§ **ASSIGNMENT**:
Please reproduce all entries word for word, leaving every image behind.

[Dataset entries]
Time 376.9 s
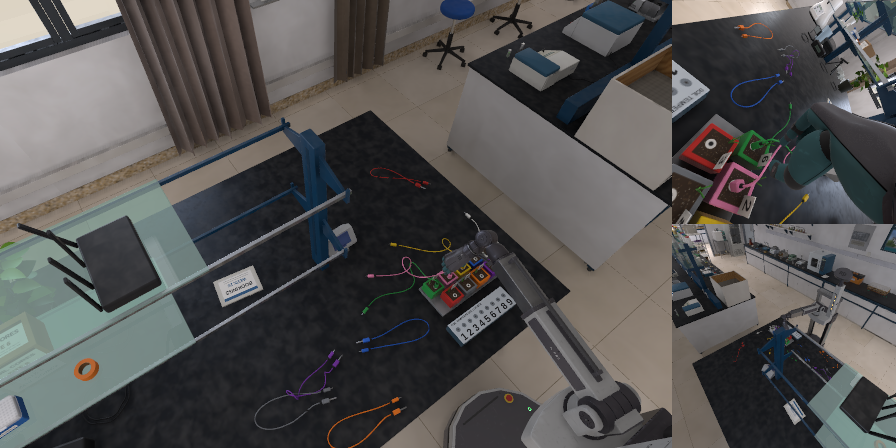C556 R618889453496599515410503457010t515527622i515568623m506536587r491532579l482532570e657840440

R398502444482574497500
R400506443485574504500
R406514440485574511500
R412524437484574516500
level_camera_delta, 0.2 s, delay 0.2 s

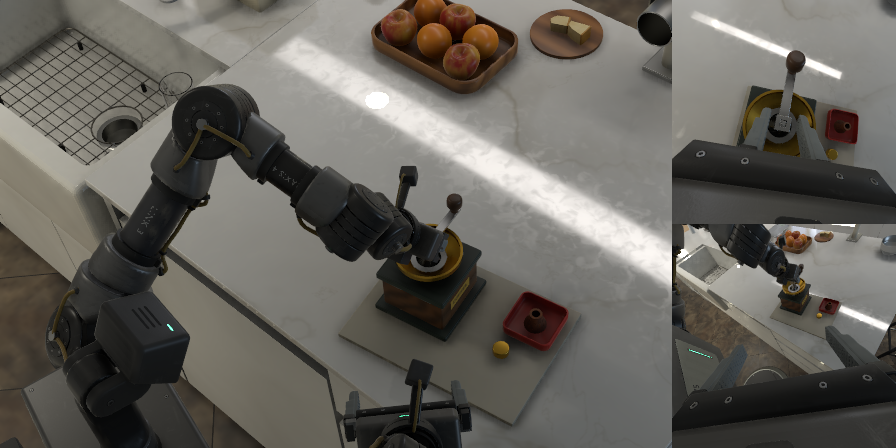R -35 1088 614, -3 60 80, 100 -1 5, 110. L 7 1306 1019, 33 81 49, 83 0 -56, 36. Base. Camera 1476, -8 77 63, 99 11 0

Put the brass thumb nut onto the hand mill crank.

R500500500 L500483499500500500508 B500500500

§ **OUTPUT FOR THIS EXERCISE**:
Time 376.9 s
C556 R618889453496599515410503457010t515527622i515568623m506536587r491532579l482532570e657840440

R398502444482574497500
R400506443485574504500
R406514440485574511500
R412524437484574516500
level_camera_delta, 0.2 s, delay 0.2 s

R -35 1088 614, -3 60 80, 100 -1 5, 110. L 7 1306 1019, 33 81 49, 83 0 -56, 36. Base. Camera 1476, -8 77 63, 99 11 0

Put the brass thumb nut onto the hand mill crank.

R500500500 L500483499500500500508 B500500500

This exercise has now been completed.